Дружно, от души рассмеялись. Одноглазый от сковавшей кишку колики повалился на бок и, покатившись, подпалил от очага краденную пелерину и остатки шевелюры. Он катался по земле, точно неудачно испечённый колобок, кричал: «Горю, горю, спасите…», – и одновременно с тем дико хохотал. Зрелище было то ещё: перепугались даже лошади у коновязи. Дурака окатили из поильного ведра – быстро погасили.

Отдышались. Успокоились. Вернулись к беседе.

— Ну, братцы, благодарствую за спасение: ядрёна вошь, едва всё рыло не спалил, — в сердцах проговорил Одноглазый, утирая мокрую, чумазую морду.

— Эк его красный петух поклевал да потоптал! — усмехнулся Дегмунд, оглядывая товарища.

— Зря потушили, — сказал Ягелон, — пусть бы ещё малость приготовился, а то ведь умом, как будто недопечённый.

— Да ну вас, черти… Человек чуть было уродом не остался, а вы всё шутки шутите!

— То не шутка, Однуха, то горькая истина!

— Что не по нраву вам Однуха? Не годится более? Так изгоните?

— Сядь и успокойся, покуда сызнова не вспыхнул, — приказно выговорил Ягелон.

— Ну, будете ль слушать, маловеры, иль мне птицам проповедовать?

— Проповедуй нам, святой Отец Редвальд, — издевательски требовало преступное собрание.

— Расторопная бабка, — продолжал Редвальд, — также имела славу лечить всяческие недуги и править пороки. За то принимала от честного люда плату, когда монетой, егда чем иным ценным-драгоценным. Не малое сокровище со скряжничала она за долгий-то, дремучий век свой. Вот и внучка ейная, переняв ремесло, продолжила скользкую ведьмовскую стезю... От рождения она Нечистым была поцелована в левую пяту. Говаривали на месте того проклятого поцелую – у неё пятно чёрное, как бы чернильное, растеклось и застыло навеки. Его местные девки как-то летом на купании разглядели. Чрез тот поцелуй обрела и силу потаённую. Всему её бабка обучила, что знала, да во всём внучка бабку превзошла. Как-то на кануне святого Гальфрида, измокнув под дождём, бабка занедужила… Генриетта пыталась лечить её, но бабка отказывалась, – не иначе прежде получила от Нечистого удостоверение скорой кончины и отбытие в адские бездны. Через пару деньков, на полную луну, передав последнее заповедание, бабака ейная померла.

— Тихо ли?
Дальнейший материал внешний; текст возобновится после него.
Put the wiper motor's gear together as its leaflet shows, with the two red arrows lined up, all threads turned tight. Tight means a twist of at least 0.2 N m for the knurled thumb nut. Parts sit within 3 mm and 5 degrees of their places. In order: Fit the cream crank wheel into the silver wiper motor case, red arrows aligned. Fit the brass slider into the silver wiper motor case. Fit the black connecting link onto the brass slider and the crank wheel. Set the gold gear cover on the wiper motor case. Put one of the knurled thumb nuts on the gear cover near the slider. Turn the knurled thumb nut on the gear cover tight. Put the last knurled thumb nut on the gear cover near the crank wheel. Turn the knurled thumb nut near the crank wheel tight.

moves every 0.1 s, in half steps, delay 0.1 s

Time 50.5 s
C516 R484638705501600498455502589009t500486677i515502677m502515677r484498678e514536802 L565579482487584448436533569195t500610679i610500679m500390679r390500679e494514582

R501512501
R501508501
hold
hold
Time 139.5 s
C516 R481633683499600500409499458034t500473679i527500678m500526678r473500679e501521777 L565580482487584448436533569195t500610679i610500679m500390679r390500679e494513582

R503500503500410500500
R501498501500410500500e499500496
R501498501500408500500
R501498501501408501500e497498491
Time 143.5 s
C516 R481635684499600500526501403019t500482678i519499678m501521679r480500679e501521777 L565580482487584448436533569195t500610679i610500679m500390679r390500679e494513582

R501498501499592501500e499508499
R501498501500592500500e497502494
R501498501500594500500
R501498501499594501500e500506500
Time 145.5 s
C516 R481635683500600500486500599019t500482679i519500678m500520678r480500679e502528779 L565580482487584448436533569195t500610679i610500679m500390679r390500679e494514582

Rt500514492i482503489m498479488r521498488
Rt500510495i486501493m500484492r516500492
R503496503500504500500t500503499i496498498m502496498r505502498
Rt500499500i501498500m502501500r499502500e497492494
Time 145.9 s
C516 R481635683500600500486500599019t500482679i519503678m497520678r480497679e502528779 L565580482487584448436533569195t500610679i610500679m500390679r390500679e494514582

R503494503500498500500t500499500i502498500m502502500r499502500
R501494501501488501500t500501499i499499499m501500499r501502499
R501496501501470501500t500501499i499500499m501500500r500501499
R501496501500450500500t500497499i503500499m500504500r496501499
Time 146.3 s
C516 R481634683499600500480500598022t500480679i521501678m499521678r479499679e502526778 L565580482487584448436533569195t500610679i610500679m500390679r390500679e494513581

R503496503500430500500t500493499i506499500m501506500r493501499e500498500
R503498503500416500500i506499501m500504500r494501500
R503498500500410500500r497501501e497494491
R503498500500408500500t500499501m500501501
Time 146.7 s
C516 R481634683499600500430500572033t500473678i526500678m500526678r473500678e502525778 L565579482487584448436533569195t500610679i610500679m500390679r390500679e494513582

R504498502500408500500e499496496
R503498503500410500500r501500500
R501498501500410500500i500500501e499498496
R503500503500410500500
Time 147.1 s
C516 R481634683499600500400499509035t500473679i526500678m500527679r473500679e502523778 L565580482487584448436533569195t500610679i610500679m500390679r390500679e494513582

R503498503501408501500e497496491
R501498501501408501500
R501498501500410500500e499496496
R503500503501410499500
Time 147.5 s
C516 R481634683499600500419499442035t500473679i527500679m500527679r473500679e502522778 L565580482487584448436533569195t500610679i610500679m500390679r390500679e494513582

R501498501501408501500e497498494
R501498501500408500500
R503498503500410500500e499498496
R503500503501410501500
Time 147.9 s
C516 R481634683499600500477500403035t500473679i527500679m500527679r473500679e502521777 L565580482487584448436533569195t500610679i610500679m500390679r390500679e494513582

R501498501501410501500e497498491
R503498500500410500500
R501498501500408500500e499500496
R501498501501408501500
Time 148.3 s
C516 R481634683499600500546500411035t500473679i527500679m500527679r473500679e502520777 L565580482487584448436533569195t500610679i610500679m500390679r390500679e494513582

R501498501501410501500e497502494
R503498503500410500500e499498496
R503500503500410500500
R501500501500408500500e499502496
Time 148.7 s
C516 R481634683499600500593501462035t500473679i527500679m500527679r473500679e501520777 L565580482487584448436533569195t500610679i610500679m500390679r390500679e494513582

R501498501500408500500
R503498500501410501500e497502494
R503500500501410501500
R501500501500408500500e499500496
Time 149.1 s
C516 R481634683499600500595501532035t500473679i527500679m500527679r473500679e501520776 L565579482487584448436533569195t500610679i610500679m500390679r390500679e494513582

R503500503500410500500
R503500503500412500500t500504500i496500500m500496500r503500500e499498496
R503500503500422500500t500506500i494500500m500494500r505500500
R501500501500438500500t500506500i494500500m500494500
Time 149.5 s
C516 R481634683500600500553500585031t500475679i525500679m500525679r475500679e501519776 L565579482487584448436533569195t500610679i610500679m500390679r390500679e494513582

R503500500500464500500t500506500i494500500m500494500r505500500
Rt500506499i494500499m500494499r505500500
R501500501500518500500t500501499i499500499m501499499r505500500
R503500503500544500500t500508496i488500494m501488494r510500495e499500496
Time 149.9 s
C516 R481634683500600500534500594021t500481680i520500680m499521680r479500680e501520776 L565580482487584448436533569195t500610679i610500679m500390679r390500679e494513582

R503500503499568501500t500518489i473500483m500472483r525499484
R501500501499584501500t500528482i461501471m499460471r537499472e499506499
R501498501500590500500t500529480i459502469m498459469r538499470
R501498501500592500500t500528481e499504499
Говорят, люта ведьмина смерть!

— Это ежели она не имеет кому силу свою передать.

— Да не силу она передаёт. Ещё бабка моя сказывала… Ведьма пред кончиной родственной душе бесовское содружество своё перепоручает, нечисть всякую, что ей при жизни служила и за ейный счёт кормилась честной людской кровью!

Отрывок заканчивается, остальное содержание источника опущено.